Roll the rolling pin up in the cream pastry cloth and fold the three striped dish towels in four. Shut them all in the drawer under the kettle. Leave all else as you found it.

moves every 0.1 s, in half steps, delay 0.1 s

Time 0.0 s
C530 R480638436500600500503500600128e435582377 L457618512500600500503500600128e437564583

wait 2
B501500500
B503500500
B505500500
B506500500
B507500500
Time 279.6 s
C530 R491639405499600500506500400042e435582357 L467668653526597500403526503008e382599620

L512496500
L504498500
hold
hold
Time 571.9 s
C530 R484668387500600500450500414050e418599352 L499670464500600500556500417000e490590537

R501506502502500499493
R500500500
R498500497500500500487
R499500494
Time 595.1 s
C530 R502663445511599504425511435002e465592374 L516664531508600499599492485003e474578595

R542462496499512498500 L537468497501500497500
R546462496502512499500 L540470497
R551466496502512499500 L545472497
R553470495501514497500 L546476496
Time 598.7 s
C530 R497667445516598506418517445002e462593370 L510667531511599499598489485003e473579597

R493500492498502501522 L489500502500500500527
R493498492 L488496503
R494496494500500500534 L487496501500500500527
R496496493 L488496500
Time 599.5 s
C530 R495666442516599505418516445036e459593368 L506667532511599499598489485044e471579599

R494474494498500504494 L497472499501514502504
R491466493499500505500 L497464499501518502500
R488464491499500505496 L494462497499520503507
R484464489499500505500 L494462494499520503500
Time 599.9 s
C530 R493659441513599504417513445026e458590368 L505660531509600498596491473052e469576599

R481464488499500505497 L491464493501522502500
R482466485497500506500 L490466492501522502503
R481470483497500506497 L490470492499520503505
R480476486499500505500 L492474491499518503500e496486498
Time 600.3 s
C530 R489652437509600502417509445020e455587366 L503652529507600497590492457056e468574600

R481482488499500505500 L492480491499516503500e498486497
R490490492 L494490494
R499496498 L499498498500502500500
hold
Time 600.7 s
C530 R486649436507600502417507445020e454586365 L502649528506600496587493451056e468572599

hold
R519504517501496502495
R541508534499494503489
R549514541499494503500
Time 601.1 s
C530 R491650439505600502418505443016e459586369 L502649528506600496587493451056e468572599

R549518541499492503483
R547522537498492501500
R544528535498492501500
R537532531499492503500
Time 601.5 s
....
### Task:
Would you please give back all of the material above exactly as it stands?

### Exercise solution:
Roll the rolling pin up in the cream pastry cloth and fold the three striped dish towels in four. Shut them all in the drawer under the kettle. Leave all else as you found it.

moves every 0.1 s, in half steps, delay 0.1 s

Time 0.0 s
C530 R480638436500600500503500600128e435582377 L457618512500600500503500600128e437564583

wait 2
B501500500
B503500500
B505500500
B506500500
B507500500
Time 279.6 s
C530 R491639405499600500506500400042e435582357 L467668653526597500403526503008e382599620

L512496500
L504498500
hold
hold
Time 571.9 s
C530 R484668387500600500450500414050e418599352 L499670464500600500556500417000e490590537

R501506502502500499493
R500500500
R498500497500500500487
R499500494
Time 595.1 s
C530 R502663445511599504425511435002e465592374 L516664531508600499599492485003e474578595

R542462496499512498500 L537468497501500497500
R546462496502512499500 L540470497
R551466496502512499500 L545472497
R553470495501514497500 L546476496
Time 598.7 s
C530 R497667445516598506418517445002e462593370 L510667531511599499598489485003e473579597

R493500492498502501522 L489500502500500500527
R493498492 L488496503
R494496494500500500534 L487496501500500500527
R496496493 L488496500
Time 599.5 s
C530 R495666442516599505418516445036e459593368 L506667532511599499598489485044e471579599

R494474494498500504494 L497472499501514502504
R491466493499500505500 L497464499501518502500
R488464491499500505496 L494462497499520503507
R484464489499500505500 L494462494499520503500
Time 599.9 s
C530 R493659441513599504417513445026e458590368 L505660531509600498596491473052e469576599

R481464488499500505497 L491464493501522502500
R482466485497500506500 L490466492501522502503
R481470483497500506497 L490470492499520503505
R480476486499500505500 L492474491499518503500e496486498
Time 600.3 s
C530 R489652437509600502417509445020e455587366 L503652529507600497590492457056e468574600

R481482488499500505500 L492480491499516503500e498486497
R490490492 L494490494
R499496498 L499498498500502500500
hold
Time 600.7 s
C530 R486649436507600502417507445020e454586365 L502649528506600496587493451056e468572599

hold
R519504517501496502495
R541508534499494503489
R549514541499494503500
Time 601.1 s
C530 R491650439505600502418505443016e459586369 L502649528506600496587493451056e468572599

R549518541499492503483
R547522537498492501500
R544528535498492501500
R537532531499492503500
Time 601.5 s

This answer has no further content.